Page MenuHomePhabricator

improve GeoDNS-to-edge mapping
Open, LowPublic

Description

Currently, here's how users get 'mapped' to a specific CDN point of presence:

  • We get a DNS request from that user's resolver.
  • We use Maxmind to geolocate that resolver's IP address
  • We return the IP address of the geographically-closest edge location

This has the following issues:

  • The resolver IP address used doesn't necessarily correlate with user location (for instance, the user might use Google Public DNS or a similar service)
  • No IP geolocation service has perfect accuracy
  • Geographically-closest is often but isn't always lowest-latency

It's been discussed many times over the years to improve upon this. Here's a proposal for how we might do so, based on both Arzhel's design document from 2021 and also a conversation on #wikimedia-traffic IRC a few weeks ago.

  • Create site-specific subdomains for all of our sites, perhaps something like edge-timing-ulsfo.wikimedia.org (although I think we probably want to use a different domain name for such purposes; see also T263847 and T292866)
  • Configure those domains to serve NEL response headers setting both failure_fraction and success_fraction to 1.0, with reports going into our existing NEL pipeline (see T257527). Configure a long TTL on that policy, so that reporting any failures actually happens.
  • Write and deploy some client-side JS that (with a small probability on each pageview?) might fetch a small piece of content from each of our edge sites on those domains. (It's possible we could reuse some parts of Probnik for this, although the tool itself seems to be stagnant since 2019.)
  • Complete T304373 so that NEL data is available in Analytics
  • Design and implement a pipeline in Analytics that will aggregate NEL reports, cares about how many samples we get from a network, and decaying weight of older samples, etc, to generate something like our geo-maps file (but for networks, not countries) (file format TBD; it's possible it would be best to use something like mmdbwriter for instance)
  • Use that file to serve GeoDNS responses, after some careful evaluation of the impact of this change (probably with a few iterations of improvement/fixes)
  • Later on: use Alt-Svc to 'solve' the cases where the resolver location<>user location mapping is very wrong (see T208242)

Event Timeline

Restricted Application added a subscriber: Aklapper. · View Herald Transcript
CDanis updated the task description. (Show Details)

We did a somewhat experimental version of this work as @JameelKaisar's intern project in T332024: GeoIP mapping experiments and friends. The infrastructure pieces have mostly gone untouched since then, although we've used the data for some work like magru optimization (T363722)

An annotated version of the original task description here:
  • Create site-specific subdomains for all of our sites, perhaps something like edge-timing-ulsfo.wikimedia.org (although I think we probably want to use a different domain name for such purposes; see also T263847 and T292866)

Done in T332025 -- for example measure-magru.wikimedia.org. They are CNAMEs to upload-lb.
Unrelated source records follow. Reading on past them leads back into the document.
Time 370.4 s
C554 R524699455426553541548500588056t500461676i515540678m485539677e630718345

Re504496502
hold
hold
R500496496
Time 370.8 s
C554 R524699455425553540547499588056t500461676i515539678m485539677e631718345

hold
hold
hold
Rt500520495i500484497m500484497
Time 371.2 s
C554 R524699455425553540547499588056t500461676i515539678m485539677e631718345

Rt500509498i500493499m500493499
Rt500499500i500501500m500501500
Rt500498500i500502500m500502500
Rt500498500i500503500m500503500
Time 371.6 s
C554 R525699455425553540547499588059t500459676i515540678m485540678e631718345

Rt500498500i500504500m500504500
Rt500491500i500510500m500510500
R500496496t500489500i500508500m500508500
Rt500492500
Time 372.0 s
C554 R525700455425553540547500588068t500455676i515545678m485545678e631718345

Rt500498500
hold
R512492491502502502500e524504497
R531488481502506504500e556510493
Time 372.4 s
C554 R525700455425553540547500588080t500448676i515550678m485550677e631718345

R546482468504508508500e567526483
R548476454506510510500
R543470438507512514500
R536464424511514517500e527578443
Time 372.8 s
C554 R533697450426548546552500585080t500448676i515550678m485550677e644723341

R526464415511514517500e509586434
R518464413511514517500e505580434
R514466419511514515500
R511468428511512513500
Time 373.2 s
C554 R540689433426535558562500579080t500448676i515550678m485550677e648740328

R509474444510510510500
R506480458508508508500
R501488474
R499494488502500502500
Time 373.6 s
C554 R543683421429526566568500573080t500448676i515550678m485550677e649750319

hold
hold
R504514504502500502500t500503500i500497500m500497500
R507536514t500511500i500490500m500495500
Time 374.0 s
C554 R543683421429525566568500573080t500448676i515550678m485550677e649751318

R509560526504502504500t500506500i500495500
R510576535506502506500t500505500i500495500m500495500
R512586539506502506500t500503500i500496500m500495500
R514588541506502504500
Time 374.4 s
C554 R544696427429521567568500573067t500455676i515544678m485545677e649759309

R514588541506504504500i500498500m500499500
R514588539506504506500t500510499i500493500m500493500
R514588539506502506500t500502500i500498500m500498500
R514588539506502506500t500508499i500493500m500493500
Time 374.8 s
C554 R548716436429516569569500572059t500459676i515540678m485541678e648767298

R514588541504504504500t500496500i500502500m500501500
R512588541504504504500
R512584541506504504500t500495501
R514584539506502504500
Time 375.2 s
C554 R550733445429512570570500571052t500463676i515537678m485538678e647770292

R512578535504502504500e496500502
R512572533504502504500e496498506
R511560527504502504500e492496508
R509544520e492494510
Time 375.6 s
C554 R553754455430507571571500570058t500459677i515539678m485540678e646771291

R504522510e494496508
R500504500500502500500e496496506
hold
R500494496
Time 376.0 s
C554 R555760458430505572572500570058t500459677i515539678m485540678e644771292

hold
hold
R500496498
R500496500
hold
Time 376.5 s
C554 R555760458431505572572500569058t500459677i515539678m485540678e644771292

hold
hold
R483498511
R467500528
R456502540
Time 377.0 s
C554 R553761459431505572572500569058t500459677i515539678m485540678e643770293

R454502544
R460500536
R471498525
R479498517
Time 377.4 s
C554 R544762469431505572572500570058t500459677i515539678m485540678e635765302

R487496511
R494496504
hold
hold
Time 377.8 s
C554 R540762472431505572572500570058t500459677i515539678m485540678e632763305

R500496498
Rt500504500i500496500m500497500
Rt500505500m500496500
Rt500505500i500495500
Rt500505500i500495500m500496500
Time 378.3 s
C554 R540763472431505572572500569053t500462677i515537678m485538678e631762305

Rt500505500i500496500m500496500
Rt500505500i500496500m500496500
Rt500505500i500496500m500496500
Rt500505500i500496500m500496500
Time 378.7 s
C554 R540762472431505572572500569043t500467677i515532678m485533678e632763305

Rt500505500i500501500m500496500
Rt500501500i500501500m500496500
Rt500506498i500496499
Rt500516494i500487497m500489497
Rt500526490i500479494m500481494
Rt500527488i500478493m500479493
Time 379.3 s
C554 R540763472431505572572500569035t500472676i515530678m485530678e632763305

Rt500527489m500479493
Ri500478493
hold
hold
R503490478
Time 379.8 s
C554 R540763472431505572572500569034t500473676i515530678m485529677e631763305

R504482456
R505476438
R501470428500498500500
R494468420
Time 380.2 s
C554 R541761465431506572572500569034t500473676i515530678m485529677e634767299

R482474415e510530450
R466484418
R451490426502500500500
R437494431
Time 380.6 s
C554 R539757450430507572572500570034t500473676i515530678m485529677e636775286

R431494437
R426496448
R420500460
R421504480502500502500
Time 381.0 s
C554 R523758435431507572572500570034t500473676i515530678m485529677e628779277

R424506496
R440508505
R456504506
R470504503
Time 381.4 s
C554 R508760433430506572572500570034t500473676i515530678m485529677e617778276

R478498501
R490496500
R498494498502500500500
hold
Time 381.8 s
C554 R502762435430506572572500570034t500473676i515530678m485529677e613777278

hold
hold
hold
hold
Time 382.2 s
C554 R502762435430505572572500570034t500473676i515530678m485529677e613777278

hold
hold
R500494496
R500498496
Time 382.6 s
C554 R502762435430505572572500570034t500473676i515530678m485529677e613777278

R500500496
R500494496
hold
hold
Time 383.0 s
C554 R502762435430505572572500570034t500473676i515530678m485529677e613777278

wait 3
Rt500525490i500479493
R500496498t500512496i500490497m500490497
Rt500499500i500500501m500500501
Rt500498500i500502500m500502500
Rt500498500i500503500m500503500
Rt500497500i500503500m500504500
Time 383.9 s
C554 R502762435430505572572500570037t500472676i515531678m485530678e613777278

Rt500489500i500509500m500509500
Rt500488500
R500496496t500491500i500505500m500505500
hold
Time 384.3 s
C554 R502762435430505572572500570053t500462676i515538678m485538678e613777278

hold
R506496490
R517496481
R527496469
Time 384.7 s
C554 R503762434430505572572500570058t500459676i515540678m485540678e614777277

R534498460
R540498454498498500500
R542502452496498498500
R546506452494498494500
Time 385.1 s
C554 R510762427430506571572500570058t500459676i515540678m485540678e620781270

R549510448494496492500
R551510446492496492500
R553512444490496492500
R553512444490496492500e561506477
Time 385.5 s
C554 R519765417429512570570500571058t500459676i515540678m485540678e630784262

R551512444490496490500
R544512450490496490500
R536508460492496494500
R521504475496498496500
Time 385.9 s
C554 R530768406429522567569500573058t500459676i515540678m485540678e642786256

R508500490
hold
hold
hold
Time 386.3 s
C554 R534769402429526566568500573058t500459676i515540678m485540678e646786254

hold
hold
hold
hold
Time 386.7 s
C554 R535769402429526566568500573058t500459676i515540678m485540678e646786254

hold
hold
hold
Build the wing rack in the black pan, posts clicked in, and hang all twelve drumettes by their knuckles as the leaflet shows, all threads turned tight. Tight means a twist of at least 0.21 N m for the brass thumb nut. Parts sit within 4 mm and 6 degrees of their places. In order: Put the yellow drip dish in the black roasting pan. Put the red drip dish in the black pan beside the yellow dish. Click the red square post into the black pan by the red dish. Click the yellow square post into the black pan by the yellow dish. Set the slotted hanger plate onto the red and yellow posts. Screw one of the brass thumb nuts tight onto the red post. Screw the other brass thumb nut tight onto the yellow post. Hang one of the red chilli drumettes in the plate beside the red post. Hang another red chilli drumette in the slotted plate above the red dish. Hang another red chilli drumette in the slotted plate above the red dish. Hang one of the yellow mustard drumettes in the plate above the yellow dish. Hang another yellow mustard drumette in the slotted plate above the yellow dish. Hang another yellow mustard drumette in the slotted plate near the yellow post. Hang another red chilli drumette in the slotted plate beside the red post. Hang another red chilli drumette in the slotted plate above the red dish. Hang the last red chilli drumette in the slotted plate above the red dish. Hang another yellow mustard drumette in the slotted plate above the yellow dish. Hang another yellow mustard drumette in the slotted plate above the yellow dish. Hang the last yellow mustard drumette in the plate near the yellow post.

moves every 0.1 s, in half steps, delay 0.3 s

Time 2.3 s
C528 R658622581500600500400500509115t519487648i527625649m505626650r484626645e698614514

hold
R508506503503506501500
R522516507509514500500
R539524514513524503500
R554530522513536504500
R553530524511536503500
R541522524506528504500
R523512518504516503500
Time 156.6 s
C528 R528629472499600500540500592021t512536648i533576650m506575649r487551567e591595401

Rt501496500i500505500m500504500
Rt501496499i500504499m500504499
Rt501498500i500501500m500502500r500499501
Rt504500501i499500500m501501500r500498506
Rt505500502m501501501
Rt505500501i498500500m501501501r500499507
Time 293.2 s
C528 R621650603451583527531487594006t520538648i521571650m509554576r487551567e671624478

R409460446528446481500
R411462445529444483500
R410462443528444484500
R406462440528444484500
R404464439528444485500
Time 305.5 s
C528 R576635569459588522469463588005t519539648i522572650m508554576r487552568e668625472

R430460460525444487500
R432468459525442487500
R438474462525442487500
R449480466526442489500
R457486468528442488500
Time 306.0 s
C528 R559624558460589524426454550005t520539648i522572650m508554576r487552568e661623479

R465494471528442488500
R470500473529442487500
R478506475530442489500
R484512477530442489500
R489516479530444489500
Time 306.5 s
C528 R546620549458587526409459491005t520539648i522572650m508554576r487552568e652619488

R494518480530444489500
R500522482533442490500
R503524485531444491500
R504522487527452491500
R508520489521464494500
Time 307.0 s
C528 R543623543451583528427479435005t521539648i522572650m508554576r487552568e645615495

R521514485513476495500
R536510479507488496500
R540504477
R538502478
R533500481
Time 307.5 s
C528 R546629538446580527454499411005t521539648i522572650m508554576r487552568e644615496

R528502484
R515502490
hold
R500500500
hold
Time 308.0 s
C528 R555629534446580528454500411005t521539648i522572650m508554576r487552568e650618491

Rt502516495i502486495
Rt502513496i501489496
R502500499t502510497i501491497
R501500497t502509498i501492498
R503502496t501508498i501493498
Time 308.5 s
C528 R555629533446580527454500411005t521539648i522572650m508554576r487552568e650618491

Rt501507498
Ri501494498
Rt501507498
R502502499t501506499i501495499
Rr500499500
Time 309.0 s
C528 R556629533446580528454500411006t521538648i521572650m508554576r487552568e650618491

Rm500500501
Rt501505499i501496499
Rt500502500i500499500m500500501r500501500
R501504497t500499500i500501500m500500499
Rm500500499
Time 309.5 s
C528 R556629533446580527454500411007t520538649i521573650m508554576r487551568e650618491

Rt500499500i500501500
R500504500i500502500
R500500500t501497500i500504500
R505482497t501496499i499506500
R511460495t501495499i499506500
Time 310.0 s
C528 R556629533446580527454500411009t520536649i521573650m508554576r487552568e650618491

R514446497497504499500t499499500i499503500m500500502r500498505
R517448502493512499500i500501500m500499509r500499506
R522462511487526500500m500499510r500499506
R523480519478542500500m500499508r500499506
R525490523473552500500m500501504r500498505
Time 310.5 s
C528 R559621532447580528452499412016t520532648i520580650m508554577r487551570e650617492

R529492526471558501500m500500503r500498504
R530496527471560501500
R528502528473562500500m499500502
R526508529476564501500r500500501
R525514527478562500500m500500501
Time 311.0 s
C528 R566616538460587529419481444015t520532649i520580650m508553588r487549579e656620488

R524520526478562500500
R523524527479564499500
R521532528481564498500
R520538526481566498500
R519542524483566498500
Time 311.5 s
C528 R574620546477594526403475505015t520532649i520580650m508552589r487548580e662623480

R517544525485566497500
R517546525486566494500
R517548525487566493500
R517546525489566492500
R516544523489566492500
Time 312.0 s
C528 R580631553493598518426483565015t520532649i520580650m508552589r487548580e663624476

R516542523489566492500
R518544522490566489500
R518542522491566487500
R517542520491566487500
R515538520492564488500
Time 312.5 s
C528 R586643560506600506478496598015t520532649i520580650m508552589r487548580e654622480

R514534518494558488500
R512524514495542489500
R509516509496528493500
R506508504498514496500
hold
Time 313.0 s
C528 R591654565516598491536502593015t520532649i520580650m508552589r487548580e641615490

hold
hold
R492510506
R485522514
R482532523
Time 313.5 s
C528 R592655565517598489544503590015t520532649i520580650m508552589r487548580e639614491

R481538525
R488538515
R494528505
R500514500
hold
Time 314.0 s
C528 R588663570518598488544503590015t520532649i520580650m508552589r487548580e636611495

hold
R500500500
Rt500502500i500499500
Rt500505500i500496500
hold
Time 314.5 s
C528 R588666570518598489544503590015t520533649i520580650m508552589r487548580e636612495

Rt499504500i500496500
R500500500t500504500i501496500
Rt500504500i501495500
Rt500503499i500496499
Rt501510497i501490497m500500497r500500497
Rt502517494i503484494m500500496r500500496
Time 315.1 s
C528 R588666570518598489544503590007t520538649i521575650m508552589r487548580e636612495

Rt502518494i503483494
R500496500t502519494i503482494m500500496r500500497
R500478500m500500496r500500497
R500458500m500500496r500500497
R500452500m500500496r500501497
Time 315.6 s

  • Configure those domains to serve NEL response headers setting both failure_fraction and success_fraction to 1.0, with reports going into our existing NEL pipeline (see T257527). Configure a long TTL on that policy, so that reporting any failures actually happens.

Done in T334608, although ultimately we rely on direct instrumentation from the client-side JS (see also T337317#8958296)

  • Write and deploy some client-side JS that (with a small probability on each pageview?) might fetch a small piece of content from each of our edge sites on those domains. (It's possible we could reuse some parts of Probnik for this, although the tool itself seems to be stagnant since 2019.)

Done in T334417 -- the probenet code is shipped as part of Extension:WikimediaEvents

  • Complete T304373 so that NEL data is available in Analytics

Not necessary because of using EventGate (via Extension:EventLogging) from the client side JS.

  • Design and implement a pipeline in Analytics that will aggregate NEL reports, cares about how many samples we get from a network, and decaying weight of older samples, etc, to generate something like our geo-maps file (but for networks, not countries) (file format TBD; it's possible it would be best to use something like mmdbwriter for instance)

Not even close to done. But I can offer some Jupyter notebooks and Python scripts that aggregate the data in useful ways and produce plots.

  • Use that file to serve GeoDNS responses, after some careful evaluation of the impact of this change (probably with a few iterations of improvement/fixes)
  • Later on: use Alt-Svc to 'solve' the cases where the resolver location<>user location mapping is very wrong (see T208242)

Oh, and one related thing, we should fix T347114 -- I think that's just a VCL change.